Chemical reactions are characterized by the formation of new substances, and the total energy of new substances and reactants is different, because the energy possessed by each substance is different.

The essence of energy conservation in the reaction is that the energy released by the formation of new chemical bonds is greater than the energy of the old chemical bond breakage and is released in the form of other energy.

If the total energy possessed by the reactant is higher than the total energy generated, then a part of the energy will be released in the form of heat energy in the reaction, which is an exothermic reaction, and vice versa, an endothermic reaction.
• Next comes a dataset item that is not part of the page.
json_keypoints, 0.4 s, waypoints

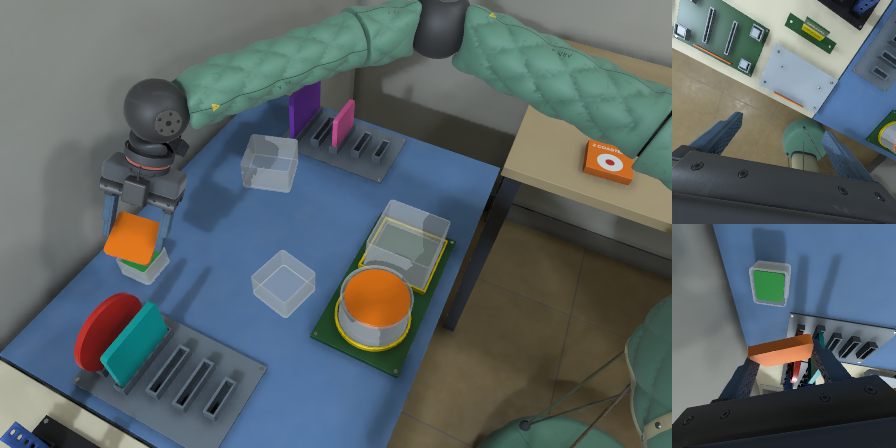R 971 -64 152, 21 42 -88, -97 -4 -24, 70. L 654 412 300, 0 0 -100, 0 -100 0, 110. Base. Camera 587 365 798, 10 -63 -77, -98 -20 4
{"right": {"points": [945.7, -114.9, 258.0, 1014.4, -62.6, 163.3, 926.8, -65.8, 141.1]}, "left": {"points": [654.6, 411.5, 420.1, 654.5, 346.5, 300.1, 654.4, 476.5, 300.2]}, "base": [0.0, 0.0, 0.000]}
1. The essence, characteristics and laws of chemical reactions: substance: the breaking of the chemical bonds of reactants and the formation of chemical bonds of products.
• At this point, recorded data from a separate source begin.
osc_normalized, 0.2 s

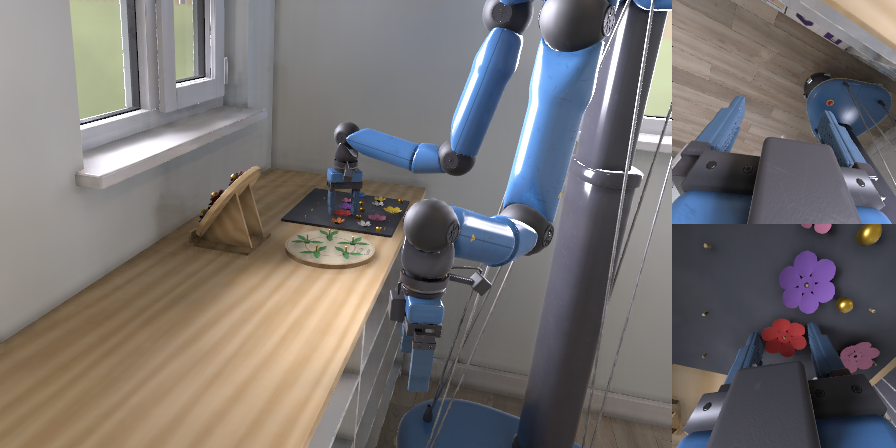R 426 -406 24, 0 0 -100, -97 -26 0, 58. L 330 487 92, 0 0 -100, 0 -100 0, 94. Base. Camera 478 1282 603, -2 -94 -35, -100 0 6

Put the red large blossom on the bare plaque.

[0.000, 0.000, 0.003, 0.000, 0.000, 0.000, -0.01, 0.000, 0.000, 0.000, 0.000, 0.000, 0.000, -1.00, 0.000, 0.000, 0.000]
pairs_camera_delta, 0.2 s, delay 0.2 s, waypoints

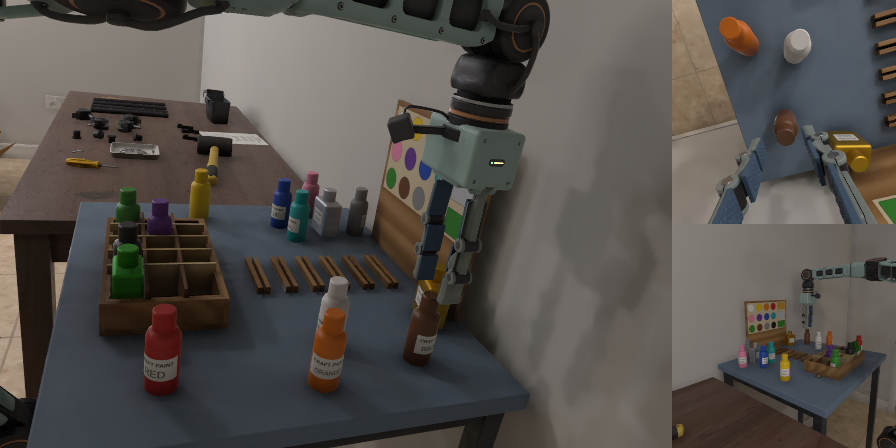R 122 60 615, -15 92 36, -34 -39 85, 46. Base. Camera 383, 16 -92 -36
Characteristics: There is both the generation of new matter and the change of energy. Laws to follow:

Conservation of mass and conservation of energy. 2. The form of energy in the process of chemical reaction: it is often expressed in the form of heat energy, electrical energy, light energy, etc.

The change in energy in a chemical reaction usually manifests itself as a change in heat. **The essence of exothermic and endothermic chemical reactions should pay attention to four points: Chemical reactions are characterized by the formation of new substances, and the total energy of new substances and reactants is different, because the energy of each substance is different (the essence of chemical reactions is the breaking of old chemical bonds and the formation of new chemical bonds, and the energy absorbed by the breaking of old chemical bonds is different from the energy released by new chemical bonds, resulting in energy changes); The essence of energy conservation in the reaction is that the energy released by the formation of new chemical bonds is greater than the energy of the old chemical bond breakage and is released in the form of other energy. If the total energy possessed by the reactant is higher than the total energy generated, then a part of the energy will be released in the form of heat energy in the reaction, which is an exothermic reaction, and vice versa, an endothermic reaction. It can be represented by an image.